This issue presents some selected topics from last year’s DGPPN Congress in November 2012, which might be of interest for the broad readership of our journal. Bridging the area of expertise between Neurology and Psychiatry, Hellmann-Regen et al. [1] deal with depressive syndromes representing a common feature in several neurological disorders. The most prominent example is the post-stroke depression on the one hand, while on the other hand, depression itself is a risk factor for developing cardiovascular diseases and ischemia. Depressive symptoms are also often related to other neurological conditions such as epilepsy, multiple sclerosis and Parkinson’s disease with impact on outcome and quality of life. Besides interesting findings of brain regions involved in the pathophysiology of this comorbidity, the authors also offer treatment recommendations. Deciphering the neuropathology of conversion of pre-clinical Alzheimer’s disease (AD) to clinical AD may lead to the development of new therapeutic strategies. Thal et al. [2] compared clinical AD, non-demented preclinical AD and non-AD control cases with respect to neuropathological alterations. They defined clinical AD to exhibit late stages of neurofibrillary tangles, amyloid and neuritic plaque pathology. In contrast, preclinical AD displays early stages of these lesions, but early neurofibrillary tangles, granulovascular degeneration and amyloid angiopathy without amyloid plaques can also be detected in non-AD controls, representing a pre-amyloid plaque stage. Additionally, the presence of soluble/dispersible Aß aggregates in the neuropil plays a role in the conversion of preclinical AD to full AD.

The genetic background has an important influence on pathophysiological processes. In schizophrenia, heritability estimates amount from 60 to 80 %. Schwab and Wildenauer [3] update results from recent multistage genome-wide association studies, according to which a set of 8300 independent SNPs contribute to a schizophrenia liability of 32 %. Several of these genes have meanwhile been confirmed, such as ZNF804A, TCF4 (encoding a transcription factor), the MHC region, CACNA1C (encoding calcium channel, voltage dependent, L-type, alpha 1C subunit) and ITIH3-ITIH4 (encoding inter-alpha globulin inhibitors H3 and H4). Same applies to ANK3 (encoding ankyrin 3) and the MIR137, encoding a microRNA which is a regulator of neuronal development. Further studies combining larger samples with deep sequencing technologies will extend our knowledge on the genetic background of psychiatric disorders. Also, gene–environmental interactions have been deemed an important factor in the pathophysiology of schizophrenia. Malchow et al. [4] investigated the impact of familial load and cannabis abuse on volumes of subcortical brain regions in first-episode patients. Patients with a family history of schizophrenia combined with previous cannabis abuse showed smaller volumes of the bilateral caudate nucleus compared to all other patients, implicating an interaction between the genetic background and cannabis abuse as environmental factor. The identified brain region plays an important role in the corticothalamic-cortical circuit, and dysfunction of the caudate nucleus may lead to disinhibition of the thalamus in schizophrenia.

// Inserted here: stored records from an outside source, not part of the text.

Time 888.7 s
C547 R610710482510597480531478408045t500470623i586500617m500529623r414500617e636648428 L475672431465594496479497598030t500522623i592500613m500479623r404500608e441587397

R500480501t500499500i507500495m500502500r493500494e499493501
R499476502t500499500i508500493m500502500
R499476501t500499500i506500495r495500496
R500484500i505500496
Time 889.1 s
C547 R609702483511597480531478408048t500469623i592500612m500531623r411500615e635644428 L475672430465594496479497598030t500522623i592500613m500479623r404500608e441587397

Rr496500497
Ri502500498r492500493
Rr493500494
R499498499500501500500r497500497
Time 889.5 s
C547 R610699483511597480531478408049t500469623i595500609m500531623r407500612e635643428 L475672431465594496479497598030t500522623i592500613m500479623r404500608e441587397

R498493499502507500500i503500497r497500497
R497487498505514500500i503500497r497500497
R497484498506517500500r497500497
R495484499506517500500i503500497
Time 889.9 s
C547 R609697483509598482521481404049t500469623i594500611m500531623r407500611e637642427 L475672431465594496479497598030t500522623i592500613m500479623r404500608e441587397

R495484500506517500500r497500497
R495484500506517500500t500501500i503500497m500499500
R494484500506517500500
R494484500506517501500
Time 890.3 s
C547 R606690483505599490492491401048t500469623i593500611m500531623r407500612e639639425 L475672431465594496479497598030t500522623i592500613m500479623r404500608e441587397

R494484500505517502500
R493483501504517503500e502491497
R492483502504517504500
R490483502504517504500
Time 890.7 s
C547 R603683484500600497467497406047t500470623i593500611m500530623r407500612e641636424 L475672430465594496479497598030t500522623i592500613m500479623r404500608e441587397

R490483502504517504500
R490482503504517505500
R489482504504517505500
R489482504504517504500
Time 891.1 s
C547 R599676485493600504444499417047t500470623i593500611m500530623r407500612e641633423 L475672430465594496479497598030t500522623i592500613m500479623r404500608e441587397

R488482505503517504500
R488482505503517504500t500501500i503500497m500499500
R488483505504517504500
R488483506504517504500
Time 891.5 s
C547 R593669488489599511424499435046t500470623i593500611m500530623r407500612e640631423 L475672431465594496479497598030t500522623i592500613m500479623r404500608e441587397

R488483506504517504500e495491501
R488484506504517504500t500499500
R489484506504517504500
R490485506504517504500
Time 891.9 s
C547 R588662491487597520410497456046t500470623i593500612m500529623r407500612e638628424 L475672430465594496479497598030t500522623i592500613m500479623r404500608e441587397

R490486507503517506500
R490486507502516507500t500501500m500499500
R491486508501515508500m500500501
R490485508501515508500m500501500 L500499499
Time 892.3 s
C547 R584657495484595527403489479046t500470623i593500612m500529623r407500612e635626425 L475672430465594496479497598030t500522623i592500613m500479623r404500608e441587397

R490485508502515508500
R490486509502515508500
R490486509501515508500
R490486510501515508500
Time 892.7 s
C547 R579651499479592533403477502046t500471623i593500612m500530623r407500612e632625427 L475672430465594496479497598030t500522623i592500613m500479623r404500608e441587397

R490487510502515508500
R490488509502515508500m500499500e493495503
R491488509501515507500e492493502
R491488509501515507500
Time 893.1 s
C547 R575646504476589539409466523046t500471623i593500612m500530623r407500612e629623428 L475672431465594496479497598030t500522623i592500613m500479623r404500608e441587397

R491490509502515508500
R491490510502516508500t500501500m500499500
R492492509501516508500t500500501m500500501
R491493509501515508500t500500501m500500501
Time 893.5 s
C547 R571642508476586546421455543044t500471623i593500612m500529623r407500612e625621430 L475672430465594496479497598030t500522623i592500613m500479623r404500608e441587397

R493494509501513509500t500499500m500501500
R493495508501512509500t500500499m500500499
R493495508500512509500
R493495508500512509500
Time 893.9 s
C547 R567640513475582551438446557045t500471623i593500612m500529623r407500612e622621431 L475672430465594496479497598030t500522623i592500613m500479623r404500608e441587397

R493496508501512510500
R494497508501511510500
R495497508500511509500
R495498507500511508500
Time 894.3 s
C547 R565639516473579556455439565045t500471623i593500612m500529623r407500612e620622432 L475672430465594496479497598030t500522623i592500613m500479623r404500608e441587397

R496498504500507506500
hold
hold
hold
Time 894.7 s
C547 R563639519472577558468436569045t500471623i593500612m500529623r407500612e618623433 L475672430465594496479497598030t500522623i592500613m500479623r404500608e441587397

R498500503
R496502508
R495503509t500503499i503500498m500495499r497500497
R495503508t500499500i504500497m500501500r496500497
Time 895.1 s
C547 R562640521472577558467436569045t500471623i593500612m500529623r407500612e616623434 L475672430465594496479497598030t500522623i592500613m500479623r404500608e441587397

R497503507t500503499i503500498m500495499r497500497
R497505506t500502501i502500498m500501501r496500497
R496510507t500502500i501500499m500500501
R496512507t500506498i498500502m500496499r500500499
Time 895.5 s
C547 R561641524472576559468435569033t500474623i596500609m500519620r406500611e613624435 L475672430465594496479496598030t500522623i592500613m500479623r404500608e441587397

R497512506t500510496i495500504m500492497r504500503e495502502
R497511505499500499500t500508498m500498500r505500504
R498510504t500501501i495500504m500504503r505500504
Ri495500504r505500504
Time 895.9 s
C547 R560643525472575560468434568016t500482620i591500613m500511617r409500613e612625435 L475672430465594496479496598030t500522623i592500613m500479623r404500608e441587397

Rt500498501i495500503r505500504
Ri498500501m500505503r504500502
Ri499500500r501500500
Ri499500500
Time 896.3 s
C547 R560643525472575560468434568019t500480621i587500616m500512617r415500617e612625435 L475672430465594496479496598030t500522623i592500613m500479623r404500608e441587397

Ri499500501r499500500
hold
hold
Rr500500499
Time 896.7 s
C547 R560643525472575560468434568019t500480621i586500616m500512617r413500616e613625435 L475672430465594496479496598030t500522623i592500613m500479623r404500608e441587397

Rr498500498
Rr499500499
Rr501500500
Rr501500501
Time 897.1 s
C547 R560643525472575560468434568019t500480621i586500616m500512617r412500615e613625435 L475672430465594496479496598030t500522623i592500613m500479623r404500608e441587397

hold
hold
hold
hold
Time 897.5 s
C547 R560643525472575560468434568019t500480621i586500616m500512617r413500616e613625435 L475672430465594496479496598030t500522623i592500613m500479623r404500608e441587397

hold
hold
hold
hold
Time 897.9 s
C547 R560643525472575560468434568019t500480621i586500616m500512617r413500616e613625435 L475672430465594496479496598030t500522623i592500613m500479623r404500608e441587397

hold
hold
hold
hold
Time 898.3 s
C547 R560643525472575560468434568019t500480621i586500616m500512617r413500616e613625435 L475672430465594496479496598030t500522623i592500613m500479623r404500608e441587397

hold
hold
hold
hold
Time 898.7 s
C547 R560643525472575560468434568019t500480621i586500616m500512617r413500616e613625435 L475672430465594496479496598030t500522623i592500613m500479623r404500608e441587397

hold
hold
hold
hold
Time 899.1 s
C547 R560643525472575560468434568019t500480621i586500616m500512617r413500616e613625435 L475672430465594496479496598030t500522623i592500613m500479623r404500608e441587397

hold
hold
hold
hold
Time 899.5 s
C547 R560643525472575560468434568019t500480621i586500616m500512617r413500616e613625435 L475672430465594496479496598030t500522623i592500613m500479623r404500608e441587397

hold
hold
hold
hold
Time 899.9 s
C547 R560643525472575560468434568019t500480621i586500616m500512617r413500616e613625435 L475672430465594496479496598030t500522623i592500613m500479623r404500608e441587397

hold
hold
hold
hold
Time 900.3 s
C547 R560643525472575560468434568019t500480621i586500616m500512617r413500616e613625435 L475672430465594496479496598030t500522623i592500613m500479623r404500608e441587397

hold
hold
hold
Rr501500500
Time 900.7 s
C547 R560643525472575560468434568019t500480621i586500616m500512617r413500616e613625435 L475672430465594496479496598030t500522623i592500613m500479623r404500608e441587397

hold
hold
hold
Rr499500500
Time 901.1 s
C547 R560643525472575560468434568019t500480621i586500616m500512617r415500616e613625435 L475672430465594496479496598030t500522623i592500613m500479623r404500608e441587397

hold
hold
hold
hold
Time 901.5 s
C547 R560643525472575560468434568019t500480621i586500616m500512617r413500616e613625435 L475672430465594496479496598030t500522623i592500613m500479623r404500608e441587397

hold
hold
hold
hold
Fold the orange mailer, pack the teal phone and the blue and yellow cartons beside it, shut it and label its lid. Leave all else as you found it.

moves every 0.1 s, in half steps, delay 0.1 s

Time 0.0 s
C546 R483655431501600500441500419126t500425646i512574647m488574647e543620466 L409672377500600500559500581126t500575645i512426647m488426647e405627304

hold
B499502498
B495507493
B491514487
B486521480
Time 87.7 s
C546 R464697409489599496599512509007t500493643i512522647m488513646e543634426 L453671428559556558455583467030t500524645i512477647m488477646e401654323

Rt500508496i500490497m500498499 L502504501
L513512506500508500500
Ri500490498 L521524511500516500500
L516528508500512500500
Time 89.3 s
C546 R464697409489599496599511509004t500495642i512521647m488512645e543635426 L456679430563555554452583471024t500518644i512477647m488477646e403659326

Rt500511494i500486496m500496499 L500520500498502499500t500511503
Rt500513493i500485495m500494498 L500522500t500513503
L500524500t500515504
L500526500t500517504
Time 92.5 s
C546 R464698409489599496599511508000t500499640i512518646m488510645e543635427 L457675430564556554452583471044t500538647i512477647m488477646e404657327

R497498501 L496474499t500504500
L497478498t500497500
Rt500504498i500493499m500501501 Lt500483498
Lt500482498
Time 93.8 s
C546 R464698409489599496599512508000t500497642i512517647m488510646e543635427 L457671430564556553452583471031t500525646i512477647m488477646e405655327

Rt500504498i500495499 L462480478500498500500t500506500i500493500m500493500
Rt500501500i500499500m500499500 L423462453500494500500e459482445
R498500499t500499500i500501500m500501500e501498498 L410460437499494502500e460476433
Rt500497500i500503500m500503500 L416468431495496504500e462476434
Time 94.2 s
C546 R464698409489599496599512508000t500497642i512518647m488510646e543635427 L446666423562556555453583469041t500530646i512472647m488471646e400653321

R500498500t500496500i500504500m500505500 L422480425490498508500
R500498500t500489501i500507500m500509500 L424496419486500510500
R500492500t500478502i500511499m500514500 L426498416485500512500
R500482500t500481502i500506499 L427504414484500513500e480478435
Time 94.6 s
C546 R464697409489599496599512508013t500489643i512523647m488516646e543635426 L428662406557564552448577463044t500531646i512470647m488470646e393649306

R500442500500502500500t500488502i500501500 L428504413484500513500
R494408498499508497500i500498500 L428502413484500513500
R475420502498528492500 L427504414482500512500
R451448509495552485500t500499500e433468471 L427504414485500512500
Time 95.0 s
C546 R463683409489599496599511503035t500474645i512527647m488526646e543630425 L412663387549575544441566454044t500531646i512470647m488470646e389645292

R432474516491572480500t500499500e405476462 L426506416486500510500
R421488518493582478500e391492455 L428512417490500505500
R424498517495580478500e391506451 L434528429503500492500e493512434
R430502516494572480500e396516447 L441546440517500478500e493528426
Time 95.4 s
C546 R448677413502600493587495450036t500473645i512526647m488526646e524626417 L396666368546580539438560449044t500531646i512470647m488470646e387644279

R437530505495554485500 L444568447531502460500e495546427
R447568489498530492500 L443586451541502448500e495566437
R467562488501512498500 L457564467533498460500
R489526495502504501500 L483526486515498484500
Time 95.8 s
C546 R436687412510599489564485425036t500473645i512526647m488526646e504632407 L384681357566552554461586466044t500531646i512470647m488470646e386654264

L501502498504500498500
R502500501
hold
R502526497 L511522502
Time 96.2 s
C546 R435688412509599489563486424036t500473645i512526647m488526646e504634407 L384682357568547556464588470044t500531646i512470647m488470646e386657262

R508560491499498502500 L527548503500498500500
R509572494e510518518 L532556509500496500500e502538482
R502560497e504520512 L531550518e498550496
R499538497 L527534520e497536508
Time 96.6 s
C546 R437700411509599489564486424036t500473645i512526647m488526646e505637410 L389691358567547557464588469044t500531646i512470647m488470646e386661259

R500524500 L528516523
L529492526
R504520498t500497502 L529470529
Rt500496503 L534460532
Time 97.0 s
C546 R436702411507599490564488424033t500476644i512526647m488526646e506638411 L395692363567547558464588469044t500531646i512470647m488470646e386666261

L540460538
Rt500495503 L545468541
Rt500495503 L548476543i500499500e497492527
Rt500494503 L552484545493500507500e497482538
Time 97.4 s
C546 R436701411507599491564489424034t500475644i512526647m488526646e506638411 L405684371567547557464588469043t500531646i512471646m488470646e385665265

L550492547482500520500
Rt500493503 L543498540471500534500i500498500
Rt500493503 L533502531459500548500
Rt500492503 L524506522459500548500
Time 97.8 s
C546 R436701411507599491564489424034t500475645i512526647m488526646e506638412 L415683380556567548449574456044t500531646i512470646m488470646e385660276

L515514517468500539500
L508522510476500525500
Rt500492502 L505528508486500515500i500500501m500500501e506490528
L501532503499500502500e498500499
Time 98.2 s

The neuropeptide oxytocin has been shown to be important for social cognition. Presenting direct versus averted gaze pictures to healthy probands, Montag et al. [5] in a fMRI study investigated the impact of the promoter region of the oxytocin receptor gene on individual differences in the recorded BOLD signal. A genetic variation of the gene modulated right amygdala activity with carriers of the heterozygous CT variant and showed higher activity than the TT group. In the literature, a pronounced amygdala activation has been observed in autistic individuals being confronted with direct gaze pictures in the fMRI setting. In adults with Asperger syndrome, Hermann et al. [6] detected intact automatic processing of novel metaphors. Van Elst et al. [7] review characteristics of autism spectrum disorder such as deficits in social cognition and competence as well as highly circumscribed interests and a strong desire for routines. The authors outline first treatment concepts for high-functioning autism that is associated with psychiatric diseases such as depression, anxiety, ADHD, psychotic symptoms or emotionally unstable syndromes. As a consequence of these symptoms, deficits in social cognition subsequently lead to social deficits and unemployment in high-functioning autism. Vogeley et al. [8] suggest to develop supported employment programs for these patients, comprising the adequate neuropsychological profile, adjustment to individual preferences plus workplace requirements, systematic communication and interaction training as well as instruction of colleagues and supervisors.

Besides psycho- and sociotherapy, in moderate physical aerobic exercise, first beneficial evidence for, e.g., increased hippocampus volume or improved cognition and negative symptoms, has been demonstrated recently. Bär et al. [9] review the prevalence of psychiatric diseases among elite athletes and examine the specific aspects of psychiatric disorders in the context of overtraining. Besides the amount of exercise, further research on other confounding environmental conditions in athletes is warranted.

Regrettably, we here could illustrate only a small selection of many highlights of last year’s DGPPN Congress, and we hope that our readers will enjoy the widespread and multifaceted program of the upcoming Congress in November 2013 in Berlin.